CLE classification systems of colorectal polyps have been established for probe-based CLE (Miami classification) and endoscope-based CLE (Mainz classification); however, this report is the first description of SSA/P features.^8,15 Adenomas in both the Miami and Mainz classification demonstrate a villiform transformation of the crypts, which is in stark contrast to the elongated, thin branching crypts we identified in SSA/Ps. In the Miami classification, the crypts of hyperplastic polyps appear as thin slits or stellate openings. While the elongated nature of crypts seen on CLE for SSA/Ps in this study is similar, the significant branching of the crypts is likely more specific to SSA/Ps. However, it may be possible that this irregular or fern-like thin branching may be a feature that distinguishes all serrated polyps from adenomatous polyps as opposed to distinguishing between serrated subtypes. We identified an increase in overall mucin and goblet cells in SSA/Ps, in contrast to the depletion of goblet cells described in hyperplastic polyps (Mainz criteria) and adenomas (Miami classification). Given the clear visibility of goblet cells on CLE this is an easily applied feature for in vivo analysis. Our finding of architectural disarray in SSA/Ps is consistent with the CLE criteria for adenomatous polyps (Mainz classification).

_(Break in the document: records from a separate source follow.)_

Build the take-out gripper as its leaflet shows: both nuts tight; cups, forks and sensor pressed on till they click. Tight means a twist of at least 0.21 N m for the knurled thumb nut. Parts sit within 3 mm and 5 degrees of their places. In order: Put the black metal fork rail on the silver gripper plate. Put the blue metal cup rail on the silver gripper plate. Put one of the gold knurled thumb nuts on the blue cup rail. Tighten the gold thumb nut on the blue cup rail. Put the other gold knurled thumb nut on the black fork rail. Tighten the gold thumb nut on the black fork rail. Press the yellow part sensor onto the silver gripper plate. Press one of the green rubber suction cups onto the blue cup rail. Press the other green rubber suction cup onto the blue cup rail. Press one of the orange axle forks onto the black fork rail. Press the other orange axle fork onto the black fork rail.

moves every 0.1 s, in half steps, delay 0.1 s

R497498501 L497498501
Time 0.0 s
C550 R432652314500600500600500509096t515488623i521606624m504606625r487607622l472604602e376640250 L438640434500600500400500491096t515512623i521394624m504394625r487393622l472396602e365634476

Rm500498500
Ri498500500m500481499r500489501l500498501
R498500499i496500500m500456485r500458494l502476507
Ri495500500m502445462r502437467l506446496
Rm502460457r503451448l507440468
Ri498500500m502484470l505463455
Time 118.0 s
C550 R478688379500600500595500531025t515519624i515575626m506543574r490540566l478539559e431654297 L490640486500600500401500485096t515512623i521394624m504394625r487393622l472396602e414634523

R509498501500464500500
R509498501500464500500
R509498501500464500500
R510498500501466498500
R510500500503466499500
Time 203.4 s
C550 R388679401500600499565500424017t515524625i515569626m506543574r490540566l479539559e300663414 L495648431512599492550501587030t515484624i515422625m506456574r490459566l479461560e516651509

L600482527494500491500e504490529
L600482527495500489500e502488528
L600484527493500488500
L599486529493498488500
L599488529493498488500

While certain features of SSA/Ps such as the mucus cap and often larger size compared with hyperplastic polyps make them more visible on WLE, the overall detection and diagnosis rate for SSA/Ps varies significantly among endoscopists, ranging from 0% to 13%. Dye-based chromoendoscopy has shown some promise but remains cumbersome, and image-enhanced endoscopy has not yet been successful in either detection or accurate characterization of these lesions. ⁵ While CLE has its limitations (intravenous contrast agent, cost, learning curve), our pilot study suggests that it has the potential to enhance our ability to differentiate SSA/Ps from normal colonic mucosa, and we describe features distinguishing them from normal tissue. Such differentiation may allow for better characterization of SSA/P borders and allow for more precise and complete resections, which is a deficiency in our current clinical practice. In the right colon, extensive areas of hyperplastic change may occasionally be identified which can be confused for SSA/Ps and may lead to large resections which may not be beneficial. Dysplasia is rarely present in SSA/Ps and was not present in our study lesions. CLE has demonstrated the ability to detect dysplasia in other settings such as Barrett’s esophagus; however, further study is required.

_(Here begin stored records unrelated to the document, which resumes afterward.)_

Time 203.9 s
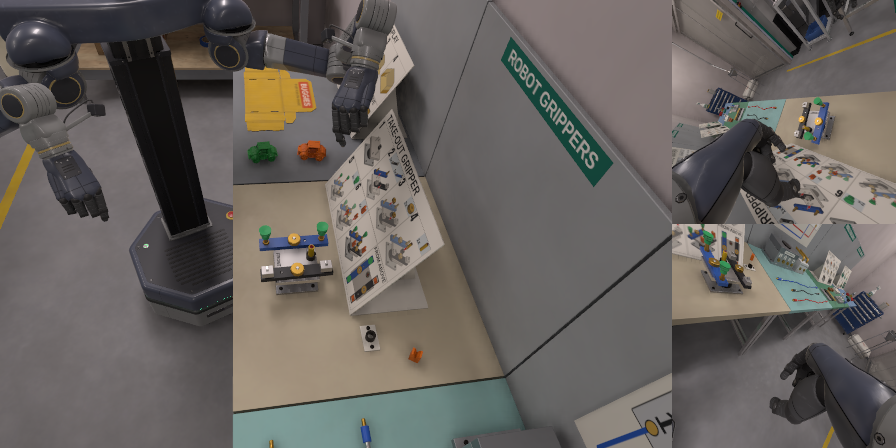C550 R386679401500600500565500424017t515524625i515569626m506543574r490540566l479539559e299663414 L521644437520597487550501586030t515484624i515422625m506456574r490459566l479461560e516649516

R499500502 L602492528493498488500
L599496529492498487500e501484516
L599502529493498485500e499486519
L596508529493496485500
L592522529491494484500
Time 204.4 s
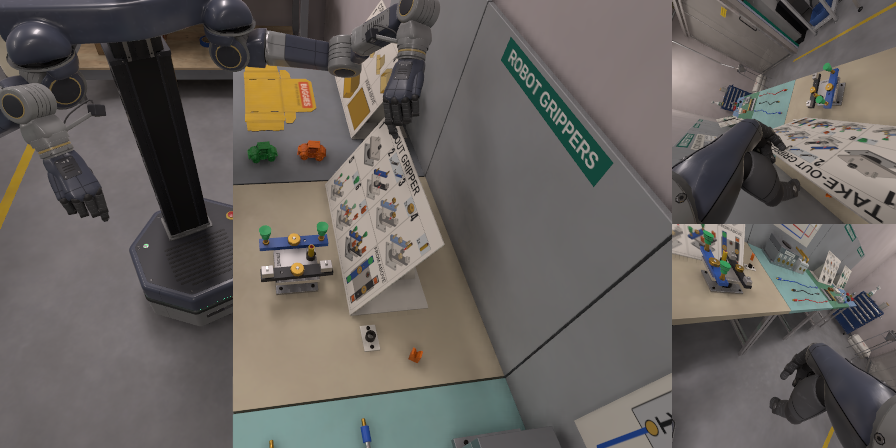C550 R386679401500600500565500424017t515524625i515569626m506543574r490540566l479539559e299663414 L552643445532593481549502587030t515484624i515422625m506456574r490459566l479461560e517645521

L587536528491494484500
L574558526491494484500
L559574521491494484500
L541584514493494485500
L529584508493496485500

This is a proof-of-concept study limited by a small sample size, and findings need to be validated in larger studies. However, evaluation of nine SSA/Ps generated 260 high-quality CLE images, and the features reported here were consistently present in all polyps and were correlated with histologic findings. Prospective in vivo assessment of SSA/Ps versus non-SSA/P lesions would be the next step in further assessing CLE’s role for SSA/Ps.

As they may play a vital role in the development of interval cancers, SSA/Ps have recently become an important factor in the effort to improve CRC screening. Increased detection, in vivo differentiation, and complete resection of these lesions is essential. Moreover, it is often difficult to differentiate SSA/Ps from thickened folds or peri-appendiceal lymphoglandular complexes in the proximal colon. Prospective in vivo assessment of SSA/Ps versus non-SSA/P lesions, including hyperplastic polyps, would be the next step in further assessing CLE’s role for SSA/Ps. While this is a proof-of-concept study that requires prospective validation with comparison to hyperplastic polyps and tubular adenomas, CLE characteristics of SSA/Ps were identified that may facilitate real-time endoscopic optical diagnosis and guide endoscopic therapy.